Einen Tag nach Verstreichen der Fristsetzung der Stellungnahme durch den Arbeitnehmer erklärte die Arbeitgeberin „die außerordentlich fristlose Tat- und Verdachtskündigung, hilfsweise eine ordentliche Kündigung des Arbeitsverhältnisses“. Gegen die Beendigung seines Arbeitsverhältnisses reichte der Mann Klage ein, die beklagte Arbeitgeberin erhob Widerklage.

Die Beklagte trug erstinstanzlich vor, dass die gelöschten 7,48 Gigabyte insgesamt 3.440 Dateien in 382 Ordnern entsprechen würden. All diese Daten stünden ausschließlich ihr, der Beklagten zu. Nicht der Kläger könne entscheiden, welche Daten „unwichtig“ seien. Beispielsweise habe er Umsatzmeldungen gelöscht, Preislisten für die Schweiz wie auch den Ordner Handel-Arbeitsschutz. Der Kläger habe zudem Dateien gelöscht, die auch vertriebsanalytische Instrumente umfassen. Dies tue niemand, der nur habe ,aufräumen wollen“. Dies, zumal es keine anderen Speicherorte für diese Daten gegeben habe. Daher sei die Kündigung zu Recht erfolgt.

Das Arbeitsgericht erkannte die ordentliche Kündigung an. Die weiteren Klagepunkte sowohl vom Kläger als auch von der Beklagten wurden abgewiesen. Dass es sich bei der Datenlöschung „um eine bewusst vorsätzliche Schädigung“ gehandelt habe, sei nicht zu erkennen. Allerdings würden sämtliche Arbeitsergebnisse der Beklagten zustehen.

Bereitschaft, ‚verbrannte Erde zu hinterlassen‘ rechtfertigt außerordentlichen Rauswurf

Der Kläger legt Berufung ein und beantragt die Feststellung, dass das Arbeitsverhältnis durch die ausgesprochene Kündigung nicht beendet worden sei. Die Beklagte legt Anschlussberufung ein und beantragt, die Klage in vollem Umfang abzuweisen. Dargelegt wird, dass ein Arbeitnehmer, der eine solche enorme Datenmenge über relevante Kundenbeziehungen lösche, „gegen die selbstverständliche Nebenpflicht eines jeden Arbeitnehmers“ verstoße, „die Interessen des Arbeitgebers zu berücksichtigen“. Dieses Verhalten berechtige zur außerordentlichen fristlosen Kündigung.
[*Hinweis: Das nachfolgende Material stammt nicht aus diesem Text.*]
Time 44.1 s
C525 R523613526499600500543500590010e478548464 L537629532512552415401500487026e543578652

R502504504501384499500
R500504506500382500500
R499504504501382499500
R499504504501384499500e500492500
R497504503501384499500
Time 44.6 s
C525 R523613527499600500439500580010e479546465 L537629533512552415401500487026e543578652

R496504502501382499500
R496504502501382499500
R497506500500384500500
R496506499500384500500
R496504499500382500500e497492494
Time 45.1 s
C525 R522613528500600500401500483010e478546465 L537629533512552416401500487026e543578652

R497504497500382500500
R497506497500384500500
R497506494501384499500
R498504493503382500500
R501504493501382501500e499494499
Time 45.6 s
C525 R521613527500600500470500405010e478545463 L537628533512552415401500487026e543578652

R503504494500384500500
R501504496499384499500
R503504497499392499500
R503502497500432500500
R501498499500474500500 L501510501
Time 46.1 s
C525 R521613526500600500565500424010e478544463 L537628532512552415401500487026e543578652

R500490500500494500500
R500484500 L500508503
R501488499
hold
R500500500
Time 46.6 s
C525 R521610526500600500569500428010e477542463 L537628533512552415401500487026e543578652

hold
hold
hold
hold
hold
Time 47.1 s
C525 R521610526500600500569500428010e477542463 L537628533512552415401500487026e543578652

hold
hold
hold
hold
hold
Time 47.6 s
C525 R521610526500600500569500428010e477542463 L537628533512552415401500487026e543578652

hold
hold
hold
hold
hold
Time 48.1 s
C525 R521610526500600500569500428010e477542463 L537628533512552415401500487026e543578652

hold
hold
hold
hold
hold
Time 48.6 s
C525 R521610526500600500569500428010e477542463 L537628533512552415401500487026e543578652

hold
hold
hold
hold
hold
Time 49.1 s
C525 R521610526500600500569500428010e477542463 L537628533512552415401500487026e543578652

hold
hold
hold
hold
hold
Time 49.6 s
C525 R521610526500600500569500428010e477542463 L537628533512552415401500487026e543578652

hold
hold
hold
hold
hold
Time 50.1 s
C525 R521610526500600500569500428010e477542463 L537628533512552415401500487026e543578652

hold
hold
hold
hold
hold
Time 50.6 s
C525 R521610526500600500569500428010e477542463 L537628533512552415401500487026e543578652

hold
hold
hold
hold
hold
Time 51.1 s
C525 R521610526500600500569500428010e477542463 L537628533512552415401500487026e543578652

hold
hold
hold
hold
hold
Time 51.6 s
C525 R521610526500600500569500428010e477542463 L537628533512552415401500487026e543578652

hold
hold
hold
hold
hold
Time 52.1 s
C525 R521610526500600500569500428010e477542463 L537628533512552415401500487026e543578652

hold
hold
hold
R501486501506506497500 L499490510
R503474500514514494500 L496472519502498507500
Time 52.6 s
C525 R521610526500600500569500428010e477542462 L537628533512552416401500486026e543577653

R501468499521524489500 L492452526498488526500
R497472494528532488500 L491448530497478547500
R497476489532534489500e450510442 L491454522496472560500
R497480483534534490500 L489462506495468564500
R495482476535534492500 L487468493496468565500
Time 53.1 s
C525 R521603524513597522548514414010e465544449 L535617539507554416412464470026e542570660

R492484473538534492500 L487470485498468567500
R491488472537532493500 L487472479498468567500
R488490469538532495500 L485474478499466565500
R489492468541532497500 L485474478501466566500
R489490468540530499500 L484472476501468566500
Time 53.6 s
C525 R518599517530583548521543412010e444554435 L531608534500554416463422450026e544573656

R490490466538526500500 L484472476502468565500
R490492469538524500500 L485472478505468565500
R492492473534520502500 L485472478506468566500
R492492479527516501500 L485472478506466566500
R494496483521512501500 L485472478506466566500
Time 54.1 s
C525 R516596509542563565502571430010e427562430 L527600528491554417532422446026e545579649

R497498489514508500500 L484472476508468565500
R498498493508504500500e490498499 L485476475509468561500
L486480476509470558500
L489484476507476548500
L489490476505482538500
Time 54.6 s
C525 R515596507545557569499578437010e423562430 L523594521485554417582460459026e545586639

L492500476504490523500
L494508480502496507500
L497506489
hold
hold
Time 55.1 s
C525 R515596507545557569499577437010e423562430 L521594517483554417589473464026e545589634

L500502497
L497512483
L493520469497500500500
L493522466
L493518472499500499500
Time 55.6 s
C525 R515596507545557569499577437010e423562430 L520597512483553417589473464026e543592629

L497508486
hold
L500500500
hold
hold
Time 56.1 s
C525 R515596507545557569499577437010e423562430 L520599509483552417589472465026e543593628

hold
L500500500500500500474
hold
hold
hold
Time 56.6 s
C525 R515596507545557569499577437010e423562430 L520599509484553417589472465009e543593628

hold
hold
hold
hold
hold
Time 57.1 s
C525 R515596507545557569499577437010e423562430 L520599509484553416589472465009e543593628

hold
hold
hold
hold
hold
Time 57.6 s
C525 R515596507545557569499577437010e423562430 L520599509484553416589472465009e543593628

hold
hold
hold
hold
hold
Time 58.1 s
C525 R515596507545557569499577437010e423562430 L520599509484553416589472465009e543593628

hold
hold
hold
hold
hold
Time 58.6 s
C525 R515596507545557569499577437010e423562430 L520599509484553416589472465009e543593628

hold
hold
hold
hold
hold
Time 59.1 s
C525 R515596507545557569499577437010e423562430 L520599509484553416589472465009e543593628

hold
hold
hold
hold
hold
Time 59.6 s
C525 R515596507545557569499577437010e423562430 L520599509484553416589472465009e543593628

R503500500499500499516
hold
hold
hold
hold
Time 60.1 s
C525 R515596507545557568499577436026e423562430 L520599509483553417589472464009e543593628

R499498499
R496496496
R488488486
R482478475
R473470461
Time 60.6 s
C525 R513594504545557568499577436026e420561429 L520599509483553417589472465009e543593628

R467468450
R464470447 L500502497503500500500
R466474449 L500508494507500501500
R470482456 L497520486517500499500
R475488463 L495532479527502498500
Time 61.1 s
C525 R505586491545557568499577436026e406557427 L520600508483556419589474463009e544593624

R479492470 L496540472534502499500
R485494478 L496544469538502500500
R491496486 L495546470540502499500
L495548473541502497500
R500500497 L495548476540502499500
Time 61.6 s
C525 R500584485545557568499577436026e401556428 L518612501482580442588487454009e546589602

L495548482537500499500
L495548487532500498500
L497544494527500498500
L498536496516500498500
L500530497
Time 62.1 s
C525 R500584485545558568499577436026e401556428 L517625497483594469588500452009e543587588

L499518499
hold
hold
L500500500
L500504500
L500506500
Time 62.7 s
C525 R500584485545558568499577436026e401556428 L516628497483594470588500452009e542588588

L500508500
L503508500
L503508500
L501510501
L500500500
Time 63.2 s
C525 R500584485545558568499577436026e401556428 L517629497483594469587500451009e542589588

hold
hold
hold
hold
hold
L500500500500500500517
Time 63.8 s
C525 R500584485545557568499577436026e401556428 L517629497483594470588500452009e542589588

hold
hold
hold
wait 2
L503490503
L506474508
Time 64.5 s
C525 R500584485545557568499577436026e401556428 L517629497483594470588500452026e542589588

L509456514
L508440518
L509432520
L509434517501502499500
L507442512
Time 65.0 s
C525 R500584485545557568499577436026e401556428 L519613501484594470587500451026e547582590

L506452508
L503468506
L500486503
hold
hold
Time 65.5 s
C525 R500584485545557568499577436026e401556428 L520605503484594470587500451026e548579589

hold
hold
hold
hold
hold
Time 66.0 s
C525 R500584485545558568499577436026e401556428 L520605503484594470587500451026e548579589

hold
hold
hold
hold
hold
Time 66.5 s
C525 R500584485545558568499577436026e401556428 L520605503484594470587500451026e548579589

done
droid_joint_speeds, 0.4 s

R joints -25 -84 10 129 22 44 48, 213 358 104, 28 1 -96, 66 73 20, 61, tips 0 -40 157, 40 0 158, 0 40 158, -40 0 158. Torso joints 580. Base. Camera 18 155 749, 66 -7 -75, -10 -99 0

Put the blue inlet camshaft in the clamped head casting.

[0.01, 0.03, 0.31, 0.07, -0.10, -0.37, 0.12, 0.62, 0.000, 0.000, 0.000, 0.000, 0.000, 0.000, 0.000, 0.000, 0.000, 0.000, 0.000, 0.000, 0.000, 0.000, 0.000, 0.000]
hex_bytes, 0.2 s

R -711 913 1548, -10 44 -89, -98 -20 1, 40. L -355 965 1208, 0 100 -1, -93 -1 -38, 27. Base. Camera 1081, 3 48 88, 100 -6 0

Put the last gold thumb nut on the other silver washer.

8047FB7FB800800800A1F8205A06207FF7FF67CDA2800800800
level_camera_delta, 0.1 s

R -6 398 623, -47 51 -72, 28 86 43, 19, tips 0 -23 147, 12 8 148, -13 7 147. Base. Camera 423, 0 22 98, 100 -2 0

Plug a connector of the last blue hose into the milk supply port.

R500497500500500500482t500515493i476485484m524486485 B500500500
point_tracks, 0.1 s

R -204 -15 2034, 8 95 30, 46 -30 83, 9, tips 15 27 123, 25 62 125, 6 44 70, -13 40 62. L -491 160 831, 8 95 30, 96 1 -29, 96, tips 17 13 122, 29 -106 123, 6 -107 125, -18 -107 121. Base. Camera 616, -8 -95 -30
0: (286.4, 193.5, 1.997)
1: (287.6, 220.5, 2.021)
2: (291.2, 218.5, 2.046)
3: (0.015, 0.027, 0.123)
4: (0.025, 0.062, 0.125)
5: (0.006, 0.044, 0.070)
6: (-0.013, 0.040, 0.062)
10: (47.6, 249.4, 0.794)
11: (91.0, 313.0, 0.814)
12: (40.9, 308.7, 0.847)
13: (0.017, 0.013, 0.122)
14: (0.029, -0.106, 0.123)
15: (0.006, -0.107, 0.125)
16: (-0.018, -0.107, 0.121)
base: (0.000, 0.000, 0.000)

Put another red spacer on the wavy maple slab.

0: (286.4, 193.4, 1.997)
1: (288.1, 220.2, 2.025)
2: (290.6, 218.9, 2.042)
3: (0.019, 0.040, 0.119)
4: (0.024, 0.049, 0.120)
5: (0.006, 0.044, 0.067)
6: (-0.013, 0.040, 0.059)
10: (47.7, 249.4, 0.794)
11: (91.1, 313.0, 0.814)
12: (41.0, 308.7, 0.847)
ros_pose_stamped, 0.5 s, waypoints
Die Anschlussberufung der Beklagten hatte Erfolg. Das LAG legt dar, dass die Pflichtverletzung des Klägers, die Löschung der mehr als 3.400 Dateien, erheblich ist. Die Kammer wörtlich: „Deutlicher kann man seinen Abkehrwillen und die Bereitschaft, ‚verbrannte Erde zu hinterlassen‘ kaum zum Ausdruck bringen.“ Denn Anlass der Datenlöschung seien nicht einzelne Projekte oder die Arbeit des Klägers gewesen, sondern der geäußerte Trennungswunsch der Beklagten. Insofern sei der Firma in „Abwägung sämtlicher Gesichtspunkte“ ein Festhalten am Arbeitsverhältnis „auch nur bis zum Ablauf der ordentlichen Kündigungsfrist nicht zuzumuten“.

Revision wurde nicht zugelassen.

Urteil des Landesarbeitsgerichts Baden-Württemberg vom 17.09.2020 (Az.: 17 Sa 8/20).

Vorinstanz: Urteil des Arbeitsgerichts Stuttgart (Kammern Aalen) vom 01.10.2019 (Az.: 27 Ca 97/19).